Edwin Landseer, R.A., Studies in a Farmyard; Heads of a Boar, Sheep and Donkey, 1810?, etching, © Royal Academy of Arts, London

1. He was a prodigy.

Landseer’s father, an accomplished engraver, believed that formal education was harmful to aspiring artists. He sent young Edwin, then only five or six, into the fields to sketch sheep, goats, and other animals. Some of those early drawings are now in museums around the world.

At age 11 Edwin won the Royal Society of Arts’s silver palette for his animal drawings. At 13 he debuted at the Royal Academy in London, exhibiting two drawings.

Sir Edwin Landseer, Lion Defending its Prey, c. 1840, oil on paper on canvas, Gift of Frank Anderson Trapp, 2004.166.26

2. He studied animals by dissecting them.

An older artist, Benjamin Robert Haydon, encouraged the teenage Edwin to dissect a lion carcass and in order to better understand animal muscular and skeletal structure. 

Landseer would become celebrated for the realism and drama of his animal portraits.

Two large dogs approach a man lying unconscious and mostly buried in the snow in this horizontal painting. The head of the man comes toward us, at the lower center of the composition, and the dogs are close to us. In the center of the painting, a large tan and white dog has short, glossy fur and floppy ears, and its jowly mouth hangs open with the pink tongue visible. It paws at the snow partially covering most of the body of the man, who wears an olive-green coat with a fur collar and white shirt. The dog looks up to our right, and its body and white-tipped tail recede diagonally into the picture to the left. There is a red blanket with black edging over the dog’s back, and the hound wears a wide, fur-lined silver collar ornamented with metalwork lions and bells. The second dog, a dark brown brindle color, sits to the immediate left of the first dog. It gazes down at the prone person and bends its head down to lick a bare pale, pink hand that protrudes from under the snow. The brindle dog wears a small barrel around its neck on a brown buckled leather collar. The man’s dark brown hair falls over the snow. His pale gray face is upward, and his shoulders are visible while his arms splay out, and the rest of his body, extending into the picture, is covered with snow. The man’s eyes are closed. His right hand, in a tan leather glove, reaches toward us from the snow, while a green velvet cap with a red ribbon lies under the hand.
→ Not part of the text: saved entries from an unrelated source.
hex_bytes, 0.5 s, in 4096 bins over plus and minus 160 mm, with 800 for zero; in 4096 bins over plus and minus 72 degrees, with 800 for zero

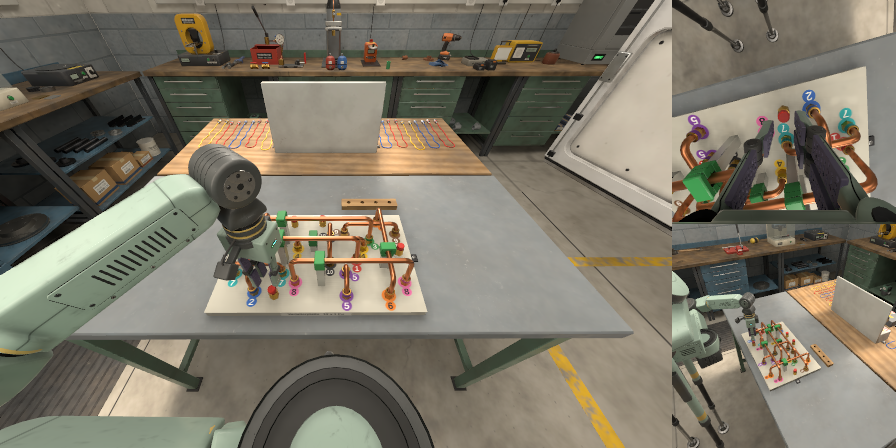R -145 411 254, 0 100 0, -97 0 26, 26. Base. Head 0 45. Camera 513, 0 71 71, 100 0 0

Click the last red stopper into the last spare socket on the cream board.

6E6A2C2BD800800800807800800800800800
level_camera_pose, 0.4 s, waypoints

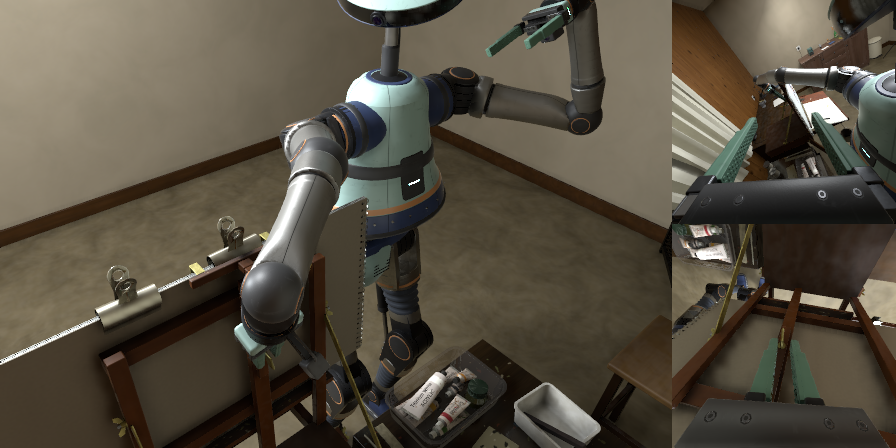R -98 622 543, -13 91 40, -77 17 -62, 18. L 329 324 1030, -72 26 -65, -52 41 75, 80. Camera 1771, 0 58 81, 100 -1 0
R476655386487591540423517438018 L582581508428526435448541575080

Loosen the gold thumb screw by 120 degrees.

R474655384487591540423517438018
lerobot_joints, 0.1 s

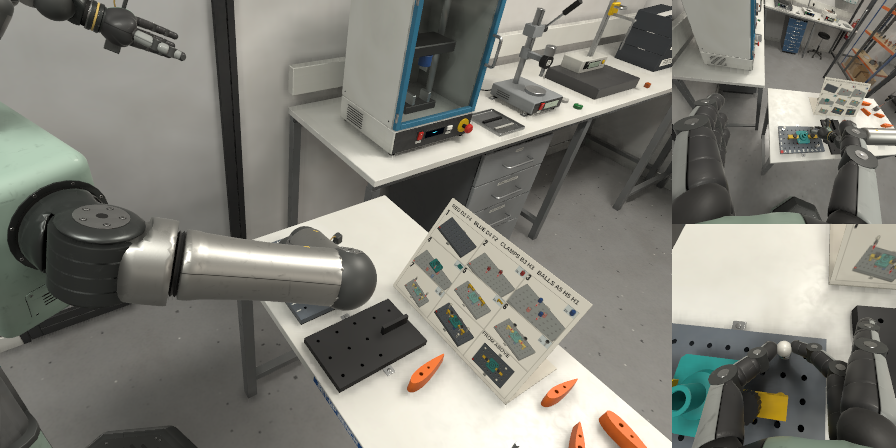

The scene is enclosed by large, angular, steel and blue-gray boulders and rock formations, with two craggy pine trees above. Beyond lies a mountain landscape with a V-shaped pass at the center top framed by the steep ascent of jagged, snowy hillsides and a sliver of blue sky. A blocky stone building is nestled in among the crags to our right. On a path leading from the building, three bearded men wearing black caps and robes hurry toward the dogs. The nearest of them holds up a staff with a cross on the top and waves or signals to the men farther back along the path.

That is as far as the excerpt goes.